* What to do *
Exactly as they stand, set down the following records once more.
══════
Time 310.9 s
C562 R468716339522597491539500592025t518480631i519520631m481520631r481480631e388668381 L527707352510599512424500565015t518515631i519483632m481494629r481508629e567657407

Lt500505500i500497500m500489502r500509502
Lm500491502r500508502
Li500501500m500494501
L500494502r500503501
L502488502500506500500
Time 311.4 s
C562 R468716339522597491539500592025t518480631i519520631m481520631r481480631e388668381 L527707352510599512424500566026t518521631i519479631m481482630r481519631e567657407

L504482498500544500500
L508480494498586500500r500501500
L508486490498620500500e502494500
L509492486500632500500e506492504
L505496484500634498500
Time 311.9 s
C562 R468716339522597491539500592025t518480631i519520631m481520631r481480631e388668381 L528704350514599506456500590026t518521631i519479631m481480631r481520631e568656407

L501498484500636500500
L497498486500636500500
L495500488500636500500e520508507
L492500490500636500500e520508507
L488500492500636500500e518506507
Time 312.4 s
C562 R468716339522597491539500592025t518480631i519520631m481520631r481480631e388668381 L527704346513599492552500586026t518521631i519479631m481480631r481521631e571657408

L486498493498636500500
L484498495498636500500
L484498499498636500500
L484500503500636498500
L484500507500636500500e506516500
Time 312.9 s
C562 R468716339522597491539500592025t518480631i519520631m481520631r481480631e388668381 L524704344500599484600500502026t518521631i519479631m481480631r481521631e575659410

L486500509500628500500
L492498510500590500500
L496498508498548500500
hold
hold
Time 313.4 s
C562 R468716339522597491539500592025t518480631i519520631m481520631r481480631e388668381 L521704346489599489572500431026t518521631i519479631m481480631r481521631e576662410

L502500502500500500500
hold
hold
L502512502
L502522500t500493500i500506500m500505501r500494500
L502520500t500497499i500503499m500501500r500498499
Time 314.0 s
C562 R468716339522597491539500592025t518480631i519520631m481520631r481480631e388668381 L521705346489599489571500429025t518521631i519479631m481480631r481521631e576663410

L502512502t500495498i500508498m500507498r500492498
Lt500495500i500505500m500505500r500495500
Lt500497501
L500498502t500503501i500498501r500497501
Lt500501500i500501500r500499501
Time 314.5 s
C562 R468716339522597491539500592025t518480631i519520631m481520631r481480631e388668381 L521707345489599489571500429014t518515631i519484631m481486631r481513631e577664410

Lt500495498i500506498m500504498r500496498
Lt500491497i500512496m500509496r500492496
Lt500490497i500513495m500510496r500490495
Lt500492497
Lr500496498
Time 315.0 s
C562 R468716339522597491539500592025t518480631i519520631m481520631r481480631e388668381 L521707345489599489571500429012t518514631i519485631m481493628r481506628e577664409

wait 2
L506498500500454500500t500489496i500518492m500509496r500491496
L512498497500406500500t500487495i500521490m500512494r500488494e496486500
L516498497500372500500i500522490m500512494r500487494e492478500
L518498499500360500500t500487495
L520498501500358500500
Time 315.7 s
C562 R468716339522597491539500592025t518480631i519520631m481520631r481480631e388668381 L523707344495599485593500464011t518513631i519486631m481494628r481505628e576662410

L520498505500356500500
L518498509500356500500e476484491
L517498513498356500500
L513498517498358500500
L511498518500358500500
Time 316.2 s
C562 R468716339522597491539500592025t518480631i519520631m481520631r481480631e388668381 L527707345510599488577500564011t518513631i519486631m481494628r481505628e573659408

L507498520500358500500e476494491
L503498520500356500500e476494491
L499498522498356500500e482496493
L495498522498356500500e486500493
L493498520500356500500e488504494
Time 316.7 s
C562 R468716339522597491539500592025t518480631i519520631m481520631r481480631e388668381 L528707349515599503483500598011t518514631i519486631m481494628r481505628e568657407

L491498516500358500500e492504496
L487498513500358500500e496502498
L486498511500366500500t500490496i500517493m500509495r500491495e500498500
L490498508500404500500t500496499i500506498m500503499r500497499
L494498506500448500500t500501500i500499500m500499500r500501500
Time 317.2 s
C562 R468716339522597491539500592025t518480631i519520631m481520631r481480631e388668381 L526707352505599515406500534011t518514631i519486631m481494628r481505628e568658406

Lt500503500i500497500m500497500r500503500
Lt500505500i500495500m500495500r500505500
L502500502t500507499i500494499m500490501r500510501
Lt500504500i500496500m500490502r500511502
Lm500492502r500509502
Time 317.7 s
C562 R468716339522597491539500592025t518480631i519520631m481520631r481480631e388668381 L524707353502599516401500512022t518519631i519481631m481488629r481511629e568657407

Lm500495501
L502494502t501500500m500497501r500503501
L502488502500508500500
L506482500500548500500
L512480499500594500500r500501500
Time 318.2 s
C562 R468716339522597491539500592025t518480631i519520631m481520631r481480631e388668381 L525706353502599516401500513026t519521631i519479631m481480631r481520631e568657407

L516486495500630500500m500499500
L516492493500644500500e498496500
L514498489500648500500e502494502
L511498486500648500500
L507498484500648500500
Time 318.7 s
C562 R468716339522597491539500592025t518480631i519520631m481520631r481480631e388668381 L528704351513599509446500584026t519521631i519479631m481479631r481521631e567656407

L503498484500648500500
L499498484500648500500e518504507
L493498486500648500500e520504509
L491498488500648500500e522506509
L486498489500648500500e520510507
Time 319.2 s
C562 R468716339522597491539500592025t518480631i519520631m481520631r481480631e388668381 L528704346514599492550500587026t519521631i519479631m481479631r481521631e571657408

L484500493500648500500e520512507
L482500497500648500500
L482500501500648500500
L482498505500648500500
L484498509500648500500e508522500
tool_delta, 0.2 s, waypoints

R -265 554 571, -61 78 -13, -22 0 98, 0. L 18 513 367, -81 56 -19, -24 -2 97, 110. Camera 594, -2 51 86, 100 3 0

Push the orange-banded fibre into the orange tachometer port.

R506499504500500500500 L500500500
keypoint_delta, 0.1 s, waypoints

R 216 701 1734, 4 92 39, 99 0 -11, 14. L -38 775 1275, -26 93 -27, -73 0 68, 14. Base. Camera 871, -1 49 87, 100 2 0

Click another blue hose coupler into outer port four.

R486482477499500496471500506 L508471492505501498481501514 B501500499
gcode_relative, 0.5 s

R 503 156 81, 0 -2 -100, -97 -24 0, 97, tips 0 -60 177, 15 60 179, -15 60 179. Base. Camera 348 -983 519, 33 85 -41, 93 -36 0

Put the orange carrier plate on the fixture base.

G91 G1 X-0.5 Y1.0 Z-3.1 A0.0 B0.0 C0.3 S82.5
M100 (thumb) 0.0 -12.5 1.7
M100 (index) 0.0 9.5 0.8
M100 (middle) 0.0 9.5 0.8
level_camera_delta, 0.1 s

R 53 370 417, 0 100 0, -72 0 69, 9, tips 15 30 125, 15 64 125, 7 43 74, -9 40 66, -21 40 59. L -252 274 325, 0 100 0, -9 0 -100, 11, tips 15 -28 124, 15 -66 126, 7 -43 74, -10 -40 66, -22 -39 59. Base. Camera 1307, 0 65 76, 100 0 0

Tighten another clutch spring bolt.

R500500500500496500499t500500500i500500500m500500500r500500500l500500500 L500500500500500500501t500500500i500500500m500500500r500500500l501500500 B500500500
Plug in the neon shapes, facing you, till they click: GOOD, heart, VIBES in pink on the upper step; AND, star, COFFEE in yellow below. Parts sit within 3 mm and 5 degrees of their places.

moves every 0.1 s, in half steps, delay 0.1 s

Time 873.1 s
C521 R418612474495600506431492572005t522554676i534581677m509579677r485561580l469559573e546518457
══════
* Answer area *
Time 310.9 s
C562 R468716339522597491539500592025t518480631i519520631m481520631r481480631e388668381 L527707352510599512424500565015t518515631i519483632m481494629r481508629e567657407

Lt500505500i500497500m500489502r500509502
Lm500491502r500508502
Li500501500m500494501
L500494502r500503501
L502488502500506500500
Time 311.4 s
C562 R468716339522597491539500592025t518480631i519520631m481520631r481480631e388668381 L527707352510599512424500566026t518521631i519479631m481482630r481519631e567657407

L504482498500544500500
L508480494498586500500r500501500
L508486490498620500500e502494500
L509492486500632500500e506492504
L505496484500634498500
Time 311.9 s
C562 R468716339522597491539500592025t518480631i519520631m481520631r481480631e388668381 L528704350514599506456500590026t518521631i519479631m481480631r481520631e568656407

L501498484500636500500
L497498486500636500500
L495500488500636500500e520508507
L492500490500636500500e520508507
L488500492500636500500e518506507
Time 312.4 s
C562 R468716339522597491539500592025t518480631i519520631m481520631r481480631e388668381 L527704346513599492552500586026t518521631i519479631m481480631r481521631e571657408

L486498493498636500500
L484498495498636500500
L484498499498636500500
L484500503500636498500
L484500507500636500500e506516500
Time 312.9 s
C562 R468716339522597491539500592025t518480631i519520631m481520631r481480631e388668381 L524704344500599484600500502026t518521631i519479631m481480631r481521631e575659410

L486500509500628500500
L492498510500590500500
L496498508498548500500
hold
hold
Time 313.4 s
C562 R468716339522597491539500592025t518480631i519520631m481520631r481480631e388668381 L521704346489599489572500431026t518521631i519479631m481480631r481521631e576662410

L502500502500500500500
hold
hold
L502512502
L502522500t500493500i500506500m500505501r500494500
L502520500t500497499i500503499m500501500r500498499
Time 314.0 s
C562 R468716339522597491539500592025t518480631i519520631m481520631r481480631e388668381 L521705346489599489571500429025t518521631i519479631m481480631r481521631e576663410

L502512502t500495498i500508498m500507498r500492498
Lt500495500i500505500m500505500r500495500
Lt500497501
L500498502t500503501i500498501r500497501
Lt500501500i500501500r500499501
Time 314.5 s
C562 R468716339522597491539500592025t518480631i519520631m481520631r481480631e388668381 L521707345489599489571500429014t518515631i519484631m481486631r481513631e577664410

Lt500495498i500506498m500504498r500496498
Lt500491497i500512496m500509496r500492496
Lt500490497i500513495m500510496r500490495
Lt500492497
Lr500496498
Time 315.0 s
C562 R468716339522597491539500592025t518480631i519520631m481520631r481480631e388668381 L521707345489599489571500429012t518514631i519485631m481493628r481506628e577664409

wait 2
L506498500500454500500t500489496i500518492m500509496r500491496
L512498497500406500500t500487495i500521490m500512494r500488494e496486500
L516498497500372500500i500522490m500512494r500487494e492478500
L518498499500360500500t500487495
L520498501500358500500
Time 315.7 s
C562 R468716339522597491539500592025t518480631i519520631m481520631r481480631e388668381 L523707344495599485593500464011t518513631i519486631m481494628r481505628e576662410

L520498505500356500500
L518498509500356500500e476484491
L517498513498356500500
L513498517498358500500
L511498518500358500500
Time 316.2 s
C562 R468716339522597491539500592025t518480631i519520631m481520631r481480631e388668381 L527707345510599488577500564011t518513631i519486631m481494628r481505628e573659408

L507498520500358500500e476494491
L503498520500356500500e476494491
L499498522498356500500e482496493
L495498522498356500500e486500493
L493498520500356500500e488504494
Time 316.7 s
C562 R468716339522597491539500592025t518480631i519520631m481520631r481480631e388668381 L528707349515599503483500598011t518514631i519486631m481494628r481505628e568657407

L491498516500358500500e492504496
L487498513500358500500e496502498
L486498511500366500500t500490496i500517493m500509495r500491495e500498500
L490498508500404500500t500496499i500506498m500503499r500497499
L494498506500448500500t500501500i500499500m500499500r500501500
Time 317.2 s
C562 R468716339522597491539500592025t518480631i519520631m481520631r481480631e388668381 L526707352505599515406500534011t518514631i519486631m481494628r481505628e568658406

Lt500503500i500497500m500497500r500503500
Lt500505500i500495500m500495500r500505500
L502500502t500507499i500494499m500490501r500510501
Lt500504500i500496500m500490502r500511502
Lm500492502r500509502
Time 317.7 s
C562 R468716339522597491539500592025t518480631i519520631m481520631r481480631e388668381 L524707353502599516401500512022t518519631i519481631m481488629r481511629e568657407

Lm500495501
L502494502t501500500m500497501r500503501
L502488502500508500500
L506482500500548500500
L512480499500594500500r500501500
Time 318.2 s
C562 R468716339522597491539500592025t518480631i519520631m481520631r481480631e388668381 L525706353502599516401500513026t519521631i519479631m481480631r481520631e568657407

L516486495500630500500m500499500
L516492493500644500500e498496500
L514498489500648500500e502494502
L511498486500648500500
L507498484500648500500
Time 318.7 s
C562 R468716339522597491539500592025t518480631i519520631m481520631r481480631e388668381 L528704351513599509446500584026t519521631i519479631m481479631r481521631e567656407

L503498484500648500500
L499498484500648500500e518504507
L493498486500648500500e520504509
L491498488500648500500e522506509
L486498489500648500500e520510507
Time 319.2 s
C562 R468716339522597491539500592025t518480631i519520631m481520631r481480631e388668381 L528704346514599492550500587026t519521631i519479631m481479631r481521631e571657408

L484500493500648500500e520512507
L482500497500648500500
L482500501500648500500
L482498505500648500500
L484498509500648500500e508522500
tool_delta, 0.2 s, waypoints

R -265 554 571, -61 78 -13, -22 0 98, 0. L 18 513 367, -81 56 -19, -24 -2 97, 110. Camera 594, -2 51 86, 100 3 0

Push the orange-banded fibre into the orange tachometer port.

R506499504500500500500 L500500500
keypoint_delta, 0.1 s, waypoints

R 216 701 1734, 4 92 39, 99 0 -11, 14. L -38 775 1275, -26 93 -27, -73 0 68, 14. Base. Camera 871, -1 49 87, 100 2 0

Click another blue hose coupler into outer port four.

R486482477499500496471500506 L508471492505501498481501514 B501500499
gcode_relative, 0.5 s

R 503 156 81, 0 -2 -100, -97 -24 0, 97, tips 0 -60 177, 15 60 179, -15 60 179. Base. Camera 348 -983 519, 33 85 -41, 93 -36 0

Put the orange carrier plate on the fixture base.

G91 G1 X-0.5 Y1.0 Z-3.1 A0.0 B0.0 C0.3 S82.5
M100 (thumb) 0.0 -12.5 1.7
M100 (index) 0.0 9.5 0.8
M100 (middle) 0.0 9.5 0.8
level_camera_delta, 0.1 s

R 53 370 417, 0 100 0, -72 0 69, 9, tips 15 30 125, 15 64 125, 7 43 74, -9 40 66, -21 40 59. L -252 274 325, 0 100 0, -9 0 -100, 11, tips 15 -28 124, 15 -66 126, 7 -43 74, -10 -40 66, -22 -39 59. Base. Camera 1307, 0 65 76, 100 0 0

Tighten another clutch spring bolt.

R500500500500496500499t500500500i500500500m500500500r500500500l500500500 L500500500500500500501t500500500i500500500m500500500r500500500l501500500 B500500500
Plug in the neon shapes, facing you, till they click: GOOD, heart, VIBES in pink on the upper step; AND, star, COFFEE in yellow below. Parts sit within 3 mm and 5 degrees of their places.

moves every 0.1 s, in half steps, delay 0.1 s

Time 873.1 s
C521 R418612474495600506431492572005t522554676i534581677m509579677r485561580l469559573e546518457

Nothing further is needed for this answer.